PARIS (awp/afp) - Impassibles face aux incertitudes sur les conditions du Brexit, les marchés européens devraient cependant rester vigilants la semaine prochaine quant à la tournure que pourraient prendre à la fois le dossier sino-américain sur le commerce et la conjoncture mondiale.

"Le flux de nouvelles sur le Brexit n'a pas fait bouger les marchés", ayant "plus un impact psychologique" qu'économique en Europe, commente auprès de l'AFP Régis Bégué, directeur de la gestion actions chez Lazard Frères Gestion.

Même la Bourse de Londres a traversé la semaine sans encombre, l'indice vedette s'affichant en hausse malgré une livre sterling qui a fait preuve d'une grande volatilité. Les milieux d'affaires, qui craignaient par-dessus tout un Brexit sans accord, sont in fine rassurés.

Les députés ont de manière cinglante rejeté une nouvelle fois l'accord de Brexit porté par la Première ministre Theresa May mais, sans surprise, ils se sont par la suite opposés au scénario d'un divorce sans accord et ont validé un report de la sortie de l'UE.

Le Brexit va encore dominer l'agenda politique la semaine prochaine, puisque Theresa May a promis de soumettre au Parlement son accord une troisième fois, d'ici à mercredi. S'il est accepté, la date du Brexit sera repoussée jusqu'au 30 juin; s'il ne l'est pas, le report ira au-delà de cette date.

Possible tension sur les marchés

Concrètement, "rien n'a été décidé en fait" et il demeure une "interrogation sur la longueur de cette expansion", ce qui "risque de maintenir un peu de tension", et "un peu de volatilité" prochainement sur les marchés, observe Marjorie Sonigo, directrice de la gestion financière chez Pictet Wealth Management.

Le report inattendu à début avril de la rencontre entre Trump et son homologue chinois Xi Jinping, initialement prévue avant fin mars, devrait, lui aussi, "mettre un peu de tension sur les marchés", prévoit-elle.

Une chose est sûre, toutefois: "l'accord sino-américain va revenir sur le devant de la scène", selon elle. "Le marché pense qu'il y aura un accord, mais quand ?".

Donald Trump a de nouveau exprimé jeudi son optimisme sur un futur accord commercial avec la Chine, précisant s'attendre à une décision d'ici trois à quatre semaines. Perçue comme une bonne intention envers les Etats-Unis, Pékin a adopté vendredi une loi censée garantir un traitement équitable aux investisseurs étrangers en Chine.

"Le degré de probabilité d'un accord entre la Chine et les Etats-Unis sera le point central qui continuera de faire bouger le marché", confirme M. Bégué.

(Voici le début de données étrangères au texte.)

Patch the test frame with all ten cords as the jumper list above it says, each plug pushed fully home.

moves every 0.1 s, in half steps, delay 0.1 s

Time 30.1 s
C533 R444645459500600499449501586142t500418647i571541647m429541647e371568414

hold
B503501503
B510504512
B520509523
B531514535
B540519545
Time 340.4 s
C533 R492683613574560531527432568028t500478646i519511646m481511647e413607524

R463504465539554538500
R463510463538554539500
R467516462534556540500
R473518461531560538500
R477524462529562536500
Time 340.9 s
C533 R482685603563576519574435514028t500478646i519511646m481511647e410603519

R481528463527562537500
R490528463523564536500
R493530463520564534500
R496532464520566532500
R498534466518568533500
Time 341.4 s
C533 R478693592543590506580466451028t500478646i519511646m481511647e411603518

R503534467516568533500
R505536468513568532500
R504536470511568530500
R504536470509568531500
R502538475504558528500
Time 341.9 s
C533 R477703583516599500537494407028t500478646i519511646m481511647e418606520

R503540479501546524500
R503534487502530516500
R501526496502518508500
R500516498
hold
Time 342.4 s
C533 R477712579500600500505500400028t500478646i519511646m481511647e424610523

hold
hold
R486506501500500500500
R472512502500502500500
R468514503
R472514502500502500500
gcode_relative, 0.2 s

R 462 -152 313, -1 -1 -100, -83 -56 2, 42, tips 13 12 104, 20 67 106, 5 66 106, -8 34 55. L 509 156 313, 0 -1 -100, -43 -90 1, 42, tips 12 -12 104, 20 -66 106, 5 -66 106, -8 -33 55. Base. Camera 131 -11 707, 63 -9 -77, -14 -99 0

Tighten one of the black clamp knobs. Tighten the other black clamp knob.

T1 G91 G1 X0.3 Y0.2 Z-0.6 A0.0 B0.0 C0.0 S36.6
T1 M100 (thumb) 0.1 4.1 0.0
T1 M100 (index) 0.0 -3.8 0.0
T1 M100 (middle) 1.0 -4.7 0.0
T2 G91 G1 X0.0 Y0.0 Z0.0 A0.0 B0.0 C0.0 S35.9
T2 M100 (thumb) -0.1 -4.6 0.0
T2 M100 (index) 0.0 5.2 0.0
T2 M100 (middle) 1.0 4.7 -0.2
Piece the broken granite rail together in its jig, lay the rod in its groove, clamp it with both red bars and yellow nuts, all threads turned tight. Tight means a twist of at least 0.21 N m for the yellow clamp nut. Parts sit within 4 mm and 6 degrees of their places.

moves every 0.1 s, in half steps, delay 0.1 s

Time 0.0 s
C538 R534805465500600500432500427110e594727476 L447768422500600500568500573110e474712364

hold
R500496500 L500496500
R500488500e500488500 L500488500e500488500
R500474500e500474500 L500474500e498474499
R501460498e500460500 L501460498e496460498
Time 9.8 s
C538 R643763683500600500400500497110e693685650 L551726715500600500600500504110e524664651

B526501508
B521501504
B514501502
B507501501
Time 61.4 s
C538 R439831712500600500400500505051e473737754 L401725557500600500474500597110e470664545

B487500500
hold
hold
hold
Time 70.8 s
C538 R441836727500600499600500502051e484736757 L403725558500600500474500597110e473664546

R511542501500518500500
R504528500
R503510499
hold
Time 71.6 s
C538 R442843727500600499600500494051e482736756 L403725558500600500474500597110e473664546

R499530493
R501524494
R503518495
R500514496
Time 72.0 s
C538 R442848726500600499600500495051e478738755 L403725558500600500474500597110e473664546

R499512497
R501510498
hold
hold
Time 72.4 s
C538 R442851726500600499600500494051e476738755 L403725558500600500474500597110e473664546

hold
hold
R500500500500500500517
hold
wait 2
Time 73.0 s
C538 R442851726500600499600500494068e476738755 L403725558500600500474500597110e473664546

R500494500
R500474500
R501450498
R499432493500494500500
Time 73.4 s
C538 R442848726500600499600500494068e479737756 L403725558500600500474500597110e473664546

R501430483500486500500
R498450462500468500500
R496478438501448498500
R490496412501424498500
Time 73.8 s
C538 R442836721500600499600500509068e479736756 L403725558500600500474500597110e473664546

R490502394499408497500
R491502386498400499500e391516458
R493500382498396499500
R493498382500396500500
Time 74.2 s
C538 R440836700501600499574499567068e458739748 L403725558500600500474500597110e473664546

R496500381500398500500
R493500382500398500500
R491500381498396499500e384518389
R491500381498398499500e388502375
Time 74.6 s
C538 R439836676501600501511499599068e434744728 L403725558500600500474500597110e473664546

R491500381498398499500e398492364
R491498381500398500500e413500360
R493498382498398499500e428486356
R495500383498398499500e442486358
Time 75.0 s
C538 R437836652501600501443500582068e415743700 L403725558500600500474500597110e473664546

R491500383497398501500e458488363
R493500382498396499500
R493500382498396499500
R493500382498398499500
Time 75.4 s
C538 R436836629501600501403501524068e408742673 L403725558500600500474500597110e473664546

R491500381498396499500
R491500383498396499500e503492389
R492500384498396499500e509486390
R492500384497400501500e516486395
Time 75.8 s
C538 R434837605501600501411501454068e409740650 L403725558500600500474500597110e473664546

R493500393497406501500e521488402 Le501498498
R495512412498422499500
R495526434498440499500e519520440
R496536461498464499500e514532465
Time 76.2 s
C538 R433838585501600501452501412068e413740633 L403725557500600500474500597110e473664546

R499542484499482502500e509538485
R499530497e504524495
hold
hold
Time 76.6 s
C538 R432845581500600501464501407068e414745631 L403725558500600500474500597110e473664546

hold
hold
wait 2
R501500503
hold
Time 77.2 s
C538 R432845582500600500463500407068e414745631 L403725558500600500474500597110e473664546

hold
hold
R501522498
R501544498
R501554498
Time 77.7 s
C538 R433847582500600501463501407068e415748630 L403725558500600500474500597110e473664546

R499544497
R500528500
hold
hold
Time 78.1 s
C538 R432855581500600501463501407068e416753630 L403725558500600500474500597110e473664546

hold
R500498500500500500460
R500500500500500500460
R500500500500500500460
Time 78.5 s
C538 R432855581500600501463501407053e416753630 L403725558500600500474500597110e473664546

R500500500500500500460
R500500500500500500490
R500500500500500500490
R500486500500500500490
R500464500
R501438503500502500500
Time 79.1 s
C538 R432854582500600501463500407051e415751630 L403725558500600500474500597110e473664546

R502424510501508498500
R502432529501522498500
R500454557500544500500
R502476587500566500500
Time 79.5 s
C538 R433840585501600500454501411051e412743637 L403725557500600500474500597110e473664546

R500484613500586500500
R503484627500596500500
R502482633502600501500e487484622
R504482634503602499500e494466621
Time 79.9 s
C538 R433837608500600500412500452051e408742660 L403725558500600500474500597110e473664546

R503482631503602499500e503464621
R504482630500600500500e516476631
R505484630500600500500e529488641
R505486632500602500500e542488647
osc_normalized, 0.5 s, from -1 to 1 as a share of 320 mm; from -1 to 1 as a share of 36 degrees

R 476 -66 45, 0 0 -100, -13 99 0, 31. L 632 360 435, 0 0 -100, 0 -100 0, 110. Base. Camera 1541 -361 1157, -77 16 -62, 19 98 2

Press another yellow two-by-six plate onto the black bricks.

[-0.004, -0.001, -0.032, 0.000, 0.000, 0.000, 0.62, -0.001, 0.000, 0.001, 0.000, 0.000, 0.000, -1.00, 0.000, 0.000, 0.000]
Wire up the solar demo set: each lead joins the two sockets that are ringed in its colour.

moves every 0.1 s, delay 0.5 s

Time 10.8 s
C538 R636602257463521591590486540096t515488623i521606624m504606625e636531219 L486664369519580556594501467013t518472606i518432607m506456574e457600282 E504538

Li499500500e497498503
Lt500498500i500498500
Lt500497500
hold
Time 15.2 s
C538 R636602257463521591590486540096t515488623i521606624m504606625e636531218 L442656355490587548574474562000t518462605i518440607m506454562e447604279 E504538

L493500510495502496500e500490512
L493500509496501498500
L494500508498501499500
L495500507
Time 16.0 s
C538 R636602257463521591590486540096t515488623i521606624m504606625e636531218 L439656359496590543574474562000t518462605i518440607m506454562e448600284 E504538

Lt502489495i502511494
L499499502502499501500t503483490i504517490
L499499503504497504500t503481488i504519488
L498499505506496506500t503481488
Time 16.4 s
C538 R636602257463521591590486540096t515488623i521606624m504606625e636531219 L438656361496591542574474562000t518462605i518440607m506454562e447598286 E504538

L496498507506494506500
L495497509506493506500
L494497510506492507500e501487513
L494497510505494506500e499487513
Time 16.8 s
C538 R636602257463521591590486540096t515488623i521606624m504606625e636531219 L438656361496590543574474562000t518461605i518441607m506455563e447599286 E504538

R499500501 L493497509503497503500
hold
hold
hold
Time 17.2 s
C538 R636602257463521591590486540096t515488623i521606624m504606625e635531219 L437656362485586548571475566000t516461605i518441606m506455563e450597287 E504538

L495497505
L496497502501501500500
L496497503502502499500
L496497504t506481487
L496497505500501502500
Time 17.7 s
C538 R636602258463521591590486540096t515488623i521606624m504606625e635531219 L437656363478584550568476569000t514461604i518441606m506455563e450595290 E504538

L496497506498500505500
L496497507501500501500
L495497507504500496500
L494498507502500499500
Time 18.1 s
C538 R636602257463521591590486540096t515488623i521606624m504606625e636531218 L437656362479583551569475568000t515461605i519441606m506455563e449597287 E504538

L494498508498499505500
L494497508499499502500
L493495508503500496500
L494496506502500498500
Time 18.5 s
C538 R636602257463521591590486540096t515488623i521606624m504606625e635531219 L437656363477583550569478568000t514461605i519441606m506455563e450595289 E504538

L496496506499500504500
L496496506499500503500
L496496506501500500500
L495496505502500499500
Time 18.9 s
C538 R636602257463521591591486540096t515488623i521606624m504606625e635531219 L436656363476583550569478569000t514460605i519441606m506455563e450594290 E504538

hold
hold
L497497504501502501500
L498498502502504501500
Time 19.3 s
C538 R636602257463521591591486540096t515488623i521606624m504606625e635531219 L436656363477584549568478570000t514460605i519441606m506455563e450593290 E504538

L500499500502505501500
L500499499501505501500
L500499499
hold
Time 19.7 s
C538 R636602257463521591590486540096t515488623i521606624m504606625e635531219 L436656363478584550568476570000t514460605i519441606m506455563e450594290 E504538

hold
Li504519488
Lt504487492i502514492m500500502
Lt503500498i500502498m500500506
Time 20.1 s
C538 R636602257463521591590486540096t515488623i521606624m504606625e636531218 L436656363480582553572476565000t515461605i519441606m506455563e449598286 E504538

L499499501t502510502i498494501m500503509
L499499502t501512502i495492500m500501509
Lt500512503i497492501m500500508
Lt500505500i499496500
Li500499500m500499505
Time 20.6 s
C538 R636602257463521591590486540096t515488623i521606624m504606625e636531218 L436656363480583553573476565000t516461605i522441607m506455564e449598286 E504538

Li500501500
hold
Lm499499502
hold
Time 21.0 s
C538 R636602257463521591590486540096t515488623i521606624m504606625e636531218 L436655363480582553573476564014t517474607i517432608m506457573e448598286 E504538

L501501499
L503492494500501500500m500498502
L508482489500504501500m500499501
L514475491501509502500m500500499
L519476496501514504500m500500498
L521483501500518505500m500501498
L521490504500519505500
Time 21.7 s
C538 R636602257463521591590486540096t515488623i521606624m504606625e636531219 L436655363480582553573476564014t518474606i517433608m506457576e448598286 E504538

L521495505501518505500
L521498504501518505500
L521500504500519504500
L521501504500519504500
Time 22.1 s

Si les Bourses européennes sont bien orientées depuis le début de l'année, elles sont surtout en rééquilibrage après la chute de fin 2018 jugée excessive et injustifiée par les fondamentaux économiques.

Pour l'heure, le paradoxe est déconcertant: "le marché est stimulé par des taux d'intérêt bas sans pour autant être très optimiste sur la conjoncture", observe M. Bégué.

"Le marché paraît être immunisé contre tous les risques", constate de son côté Mme Sonigo, que ce soit le tableau économique morose, marqué par une croissance révisée à la baisse en zone euro ou l'essoufflement en Chine, que Pékin s'efforce d'endiguer par des mesures de relance. Sans oublier une "décélération des bénéfices".

Mais, prévient-elle, "la moindre nouvelle peut envoyer le marché dans un sens ou dans l'autre". "L'environnement peut du jour au lendemain redevenir anxiogène" et "les chiffres macroéconomiques vont donner un peu le ton".

Dans ce contexte d'incertitudes et de décélération de la croissance, "les investisseurs restent prudents et conservent une certaine aversion au risque", note M. Bégué.

D'autant qu'ils gardent en tête, selon lui, un scénario consensuel d'une "entrée probable en récession des Etats-Unis fin 2020" après dix ans de croissance continue et un taux de chômage au plus bas.

Il devront attendre la fin de la semaine pour examiner les indicateurs avancés, précurseurs de tendance (PMI américains et européens vendredi) et la confiance des consommateurs en zone euro (jeudi) pour mars.

La banque centrale américaine (Fed), quant à elle, tiendra une réunion de politique monétaire mardi et mercredi.

A Francfort, ce jour-là, le marché sera attentif aux résultats annuels du groupe automobile BMW avant les réunions de conseil de surveillance jeudi chez Deutsche Bank et Commerzbank, au moment où il est fait état de discussions préliminaires entre les deux banques en vue d'un rapprochement.